A complicated ordeal that received little funding, 26-year-old Chicana Civil Rights attorney Antonia Hernández impressively took on the case. Boyd-Batstone who read the court documents said, “it became obvious that at the time the hospital did not have adequate steps in place to make sure their patients could give informed consent.”
Dr. Karen Benker, the only physician to testify against the hospital, told the New York Times in 2016 that “voluntary informed consent” didn’t exist in the early 70s.
That is until after the National Research Act of 1974 following public outcry from the Tuskegee study.
Following Roe v. Wade, the Madrigal Ten case sought to end the forced sterilizations of women of color, define informed consent and provide consent forms in Spanish at a reading level individuals could understand.
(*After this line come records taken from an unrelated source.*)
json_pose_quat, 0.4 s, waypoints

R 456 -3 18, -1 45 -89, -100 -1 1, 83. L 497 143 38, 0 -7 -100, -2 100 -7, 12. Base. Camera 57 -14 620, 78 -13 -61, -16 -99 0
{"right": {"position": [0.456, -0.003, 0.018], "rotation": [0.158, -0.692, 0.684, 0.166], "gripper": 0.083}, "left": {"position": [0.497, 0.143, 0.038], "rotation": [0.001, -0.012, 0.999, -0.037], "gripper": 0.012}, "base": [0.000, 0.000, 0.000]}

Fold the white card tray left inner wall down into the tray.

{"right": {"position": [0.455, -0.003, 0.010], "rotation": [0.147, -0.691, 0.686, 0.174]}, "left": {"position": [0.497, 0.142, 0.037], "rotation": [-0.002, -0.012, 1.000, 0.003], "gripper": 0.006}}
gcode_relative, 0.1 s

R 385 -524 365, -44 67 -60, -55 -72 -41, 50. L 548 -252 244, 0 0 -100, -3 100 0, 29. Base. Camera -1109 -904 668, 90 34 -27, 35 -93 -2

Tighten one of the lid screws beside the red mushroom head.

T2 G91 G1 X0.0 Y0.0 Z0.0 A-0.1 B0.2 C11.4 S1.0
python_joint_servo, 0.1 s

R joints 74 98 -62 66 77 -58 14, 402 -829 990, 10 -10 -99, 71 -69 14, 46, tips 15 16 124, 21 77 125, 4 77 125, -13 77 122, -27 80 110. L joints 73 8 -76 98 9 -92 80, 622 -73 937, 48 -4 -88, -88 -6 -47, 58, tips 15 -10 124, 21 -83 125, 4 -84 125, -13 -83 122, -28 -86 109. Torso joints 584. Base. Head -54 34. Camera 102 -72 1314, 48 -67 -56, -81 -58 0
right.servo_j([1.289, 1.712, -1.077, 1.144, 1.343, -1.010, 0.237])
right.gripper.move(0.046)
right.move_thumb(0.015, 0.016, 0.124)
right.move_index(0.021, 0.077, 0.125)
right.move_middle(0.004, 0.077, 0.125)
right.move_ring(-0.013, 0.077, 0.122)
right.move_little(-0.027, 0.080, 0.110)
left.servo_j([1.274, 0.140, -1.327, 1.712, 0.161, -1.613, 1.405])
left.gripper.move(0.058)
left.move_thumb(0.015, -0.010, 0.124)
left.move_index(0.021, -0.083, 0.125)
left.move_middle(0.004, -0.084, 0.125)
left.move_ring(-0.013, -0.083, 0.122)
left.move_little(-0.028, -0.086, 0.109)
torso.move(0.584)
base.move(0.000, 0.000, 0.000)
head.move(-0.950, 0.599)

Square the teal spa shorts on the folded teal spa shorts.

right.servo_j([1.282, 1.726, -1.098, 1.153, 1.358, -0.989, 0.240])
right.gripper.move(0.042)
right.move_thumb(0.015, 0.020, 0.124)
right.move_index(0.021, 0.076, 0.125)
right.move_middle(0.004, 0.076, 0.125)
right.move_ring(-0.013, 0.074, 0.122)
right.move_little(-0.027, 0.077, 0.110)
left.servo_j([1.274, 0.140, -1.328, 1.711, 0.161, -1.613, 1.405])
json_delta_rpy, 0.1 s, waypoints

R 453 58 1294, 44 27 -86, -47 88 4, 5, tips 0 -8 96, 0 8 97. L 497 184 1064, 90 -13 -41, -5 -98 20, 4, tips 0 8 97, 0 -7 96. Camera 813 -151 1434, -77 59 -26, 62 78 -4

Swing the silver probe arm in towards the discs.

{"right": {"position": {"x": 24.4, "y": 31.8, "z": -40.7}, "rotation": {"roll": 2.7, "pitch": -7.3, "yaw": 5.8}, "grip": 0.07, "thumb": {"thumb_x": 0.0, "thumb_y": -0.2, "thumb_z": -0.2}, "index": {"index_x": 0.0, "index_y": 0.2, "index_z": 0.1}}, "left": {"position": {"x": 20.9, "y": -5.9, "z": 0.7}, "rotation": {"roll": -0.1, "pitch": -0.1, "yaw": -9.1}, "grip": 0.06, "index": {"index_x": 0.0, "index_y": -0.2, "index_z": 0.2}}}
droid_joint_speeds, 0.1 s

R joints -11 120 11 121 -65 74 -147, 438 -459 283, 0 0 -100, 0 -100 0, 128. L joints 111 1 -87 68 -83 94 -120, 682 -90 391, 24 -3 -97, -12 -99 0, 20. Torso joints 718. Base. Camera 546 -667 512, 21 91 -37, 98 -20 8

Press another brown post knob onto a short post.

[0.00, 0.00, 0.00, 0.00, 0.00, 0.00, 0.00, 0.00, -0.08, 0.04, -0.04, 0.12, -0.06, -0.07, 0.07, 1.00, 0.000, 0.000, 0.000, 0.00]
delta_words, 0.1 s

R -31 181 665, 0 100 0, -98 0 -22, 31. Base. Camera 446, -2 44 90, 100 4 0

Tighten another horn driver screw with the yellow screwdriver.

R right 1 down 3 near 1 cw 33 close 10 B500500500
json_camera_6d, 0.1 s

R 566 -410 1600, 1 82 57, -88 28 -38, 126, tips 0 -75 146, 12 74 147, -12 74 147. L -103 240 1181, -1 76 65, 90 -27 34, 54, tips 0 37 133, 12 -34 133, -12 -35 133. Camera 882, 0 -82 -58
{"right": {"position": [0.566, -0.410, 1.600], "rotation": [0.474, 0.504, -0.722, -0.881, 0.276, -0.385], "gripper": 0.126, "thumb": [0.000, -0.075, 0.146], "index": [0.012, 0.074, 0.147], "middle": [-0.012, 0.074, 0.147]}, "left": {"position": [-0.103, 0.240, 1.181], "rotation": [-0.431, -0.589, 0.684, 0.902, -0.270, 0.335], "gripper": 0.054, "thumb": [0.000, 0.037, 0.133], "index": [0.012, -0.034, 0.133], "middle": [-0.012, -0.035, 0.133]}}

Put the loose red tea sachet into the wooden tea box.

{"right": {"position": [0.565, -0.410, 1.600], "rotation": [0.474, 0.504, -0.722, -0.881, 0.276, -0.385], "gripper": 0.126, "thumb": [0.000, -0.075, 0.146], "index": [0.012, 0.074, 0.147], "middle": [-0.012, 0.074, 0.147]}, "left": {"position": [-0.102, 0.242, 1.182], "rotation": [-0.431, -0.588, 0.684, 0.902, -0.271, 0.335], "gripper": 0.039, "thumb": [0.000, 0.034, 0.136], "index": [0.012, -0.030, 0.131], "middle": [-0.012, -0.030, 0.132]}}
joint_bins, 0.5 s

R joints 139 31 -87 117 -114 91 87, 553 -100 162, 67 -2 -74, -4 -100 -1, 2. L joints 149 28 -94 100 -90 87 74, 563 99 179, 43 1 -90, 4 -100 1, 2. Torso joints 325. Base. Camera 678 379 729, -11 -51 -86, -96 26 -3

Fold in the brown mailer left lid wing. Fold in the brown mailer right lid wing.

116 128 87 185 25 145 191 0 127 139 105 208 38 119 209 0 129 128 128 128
In 2016 PBS released a documentary on the case called “No Más Bebes,” which greatly inspired Boyd-Batstone to create For Rosa.
“The main feeling that stuck with me after watching the documentary was how much strength it must have taken these women to face someone who tried to take their identity and demand accountability,” she said.
Validating women of color’s experiences was essential for Boyd-Batstone. While the film mirrors the malpractices of the medical industry, brought upon by systematic racism and bias, she also hopes that women who have felt “diminished or uneasy around doctors” find the courage to speak out.
For Rosa, sheds light on traditional themes of womanhood and Chicana feminism.
Simultaneously, the lawsuit took place during the rise in Chicana activism.
As tensions between mainstream white feminism and women of color peaked; Chicana activists put legislative reform and reproductive justice at the forefront. Furthermore, they brought awareness to discrimination as it intersects race, class, gender, and immigration.
Though on the sidelines, the case also harbored on the cultural question of defining femininity.
Worried for the state of her marriage, the correspondence of fertility with femininity felt dense. Heavily ingrained in machismo culture; the pain and frustration of no longer being able to conceive are palpable.
But the strength and courage to speak out defies all odds.
“As women, especially Latina women, I don’t think many stories show us how to do this,” Boyd-Batstone said. “So it was important to me to, one, honor the Madrigal Ten’s bravery but [to also] show young girls what it looks like to stand up and fight for your rights.”
Though it has been nearly 50 years since the Madrigal Ten case, the fight for women’s autonomy and reproductive rights is ongoing.
On June 7, 1978, the U.S. District Court ruled in favor of the USC Medical Center. Judge Jesse Curtis stated that miscommunication and language barriers resulted in unwanted sterilizations.
Nonetheless, the lawsuit’s impact was potent. The California Department of Health revised its sterilization guidelines to include a 72-hour waiting period and issued a booklet on sterilization in Spanish.
In 1979, California abolished its sterilization law after 70 years.
More than 20,000 people of various races and ethnicities were sterilized during this time.
For Rosa ends with archival footage of Dolores Madrigal and Antonia Hernández announcing the lawsuit. Nevertheless, its timely release is indicative of the continual demands for justice today.
Now more than ever we must remember the narratives of the Madrigal Ten, and other Black and Brown activists who continue to pave the way for change.
“My hope is that For Rosa humanizes the women so that whatever culture or race or gender you are, you can empathize with the women as human beings,” Boyd-Batstone said.
“My hope is that every person who watches understands that these Latina women are deserving of respect.”
Para Rosa (For Rosa) is available to stream on HBO Max.